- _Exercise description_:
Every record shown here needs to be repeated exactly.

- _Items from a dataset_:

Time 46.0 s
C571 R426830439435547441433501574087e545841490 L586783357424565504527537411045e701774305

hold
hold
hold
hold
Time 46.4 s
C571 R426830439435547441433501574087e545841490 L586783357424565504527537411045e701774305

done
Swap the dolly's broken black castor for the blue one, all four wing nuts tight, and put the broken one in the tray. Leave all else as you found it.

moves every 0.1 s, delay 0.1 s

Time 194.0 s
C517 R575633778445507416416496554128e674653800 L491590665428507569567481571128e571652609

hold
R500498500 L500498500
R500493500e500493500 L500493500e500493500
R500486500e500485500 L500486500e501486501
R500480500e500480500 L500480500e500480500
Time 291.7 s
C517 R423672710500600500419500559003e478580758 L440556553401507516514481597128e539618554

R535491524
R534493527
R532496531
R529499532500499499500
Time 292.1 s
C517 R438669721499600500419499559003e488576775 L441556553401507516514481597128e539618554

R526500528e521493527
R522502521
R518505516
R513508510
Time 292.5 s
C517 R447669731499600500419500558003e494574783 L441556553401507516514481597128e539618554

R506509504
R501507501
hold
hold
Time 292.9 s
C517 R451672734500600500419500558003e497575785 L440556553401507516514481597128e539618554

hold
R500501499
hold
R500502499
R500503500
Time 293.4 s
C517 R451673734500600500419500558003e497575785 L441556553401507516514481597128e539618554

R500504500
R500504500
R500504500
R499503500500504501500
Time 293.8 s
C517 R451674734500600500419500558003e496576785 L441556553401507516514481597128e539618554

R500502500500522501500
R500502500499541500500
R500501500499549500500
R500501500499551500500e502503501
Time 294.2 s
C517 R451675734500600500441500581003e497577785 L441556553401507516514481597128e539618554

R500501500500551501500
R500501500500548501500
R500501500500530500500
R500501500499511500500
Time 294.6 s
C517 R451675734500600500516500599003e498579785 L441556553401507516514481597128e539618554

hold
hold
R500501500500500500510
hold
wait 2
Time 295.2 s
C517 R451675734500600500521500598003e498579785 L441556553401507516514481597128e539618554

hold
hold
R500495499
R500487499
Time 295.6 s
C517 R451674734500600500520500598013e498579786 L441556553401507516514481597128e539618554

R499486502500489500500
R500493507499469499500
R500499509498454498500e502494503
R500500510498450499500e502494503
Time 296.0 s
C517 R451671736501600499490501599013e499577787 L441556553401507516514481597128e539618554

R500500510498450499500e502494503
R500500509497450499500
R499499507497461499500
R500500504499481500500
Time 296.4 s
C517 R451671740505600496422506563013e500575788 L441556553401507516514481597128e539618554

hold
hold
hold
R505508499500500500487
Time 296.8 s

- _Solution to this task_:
Time 46.0 s
C571 R426830439435547441433501574087e545841490 L586783357424565504527537411045e701774305

hold
hold
hold
hold
Time 46.4 s
C571 R426830439435547441433501574087e545841490 L586783357424565504527537411045e701774305

done
Swap the dolly's broken black castor for the blue one, all four wing nuts tight, and put the broken one in the tray. Leave all else as you found it.

moves every 0.1 s, delay 0.1 s

Time 194.0 s
C517 R575633778445507416416496554128e674653800 L491590665428507569567481571128e571652609

hold
R500498500 L500498500
R500493500e500493500 L500493500e500493500
R500486500e500485500 L500486500e501486501
R500480500e500480500 L500480500e500480500
Time 291.7 s
C517 R423672710500600500419500559003e478580758 L440556553401507516514481597128e539618554

R535491524
R534493527
R532496531
R529499532500499499500
Time 292.1 s
C517 R438669721499600500419499559003e488576775 L441556553401507516514481597128e539618554

R526500528e521493527
R522502521
R518505516
R513508510
Time 292.5 s
C517 R447669731499600500419500558003e494574783 L441556553401507516514481597128e539618554

R506509504
R501507501
hold
hold
Time 292.9 s
C517 R451672734500600500419500558003e497575785 L440556553401507516514481597128e539618554

hold
R500501499
hold
R500502499
R500503500
Time 293.4 s
C517 R451673734500600500419500558003e497575785 L441556553401507516514481597128e539618554

R500504500
R500504500
R500504500
R499503500500504501500
Time 293.8 s
C517 R451674734500600500419500558003e496576785 L441556553401507516514481597128e539618554

R500502500500522501500
R500502500499541500500
R500501500499549500500
R500501500499551500500e502503501
Time 294.2 s
C517 R451675734500600500441500581003e497577785 L441556553401507516514481597128e539618554

R500501500500551501500
R500501500500548501500
R500501500500530500500
R500501500499511500500
Time 294.6 s
C517 R451675734500600500516500599003e498579785 L441556553401507516514481597128e539618554

hold
hold
R500501500500500500510
hold
wait 2
Time 295.2 s
C517 R451675734500600500521500598003e498579785 L441556553401507516514481597128e539618554

hold
hold
R500495499
R500487499
Time 295.6 s
C517 R451674734500600500520500598013e498579786 L441556553401507516514481597128e539618554

R499486502500489500500
R500493507499469499500
R500499509498454498500e502494503
R500500510498450499500e502494503
Time 296.0 s
C517 R451671736501600499490501599013e499577787 L441556553401507516514481597128e539618554

R500500510498450499500e502494503
R500500509497450499500
R499499507497461499500
R500500504499481500500
Time 296.4 s
C517 R451671740505600496422506563013e500575788 L441556553401507516514481597128e539618554

hold
hold
hold
R505508499500500500487
Time 296.8 s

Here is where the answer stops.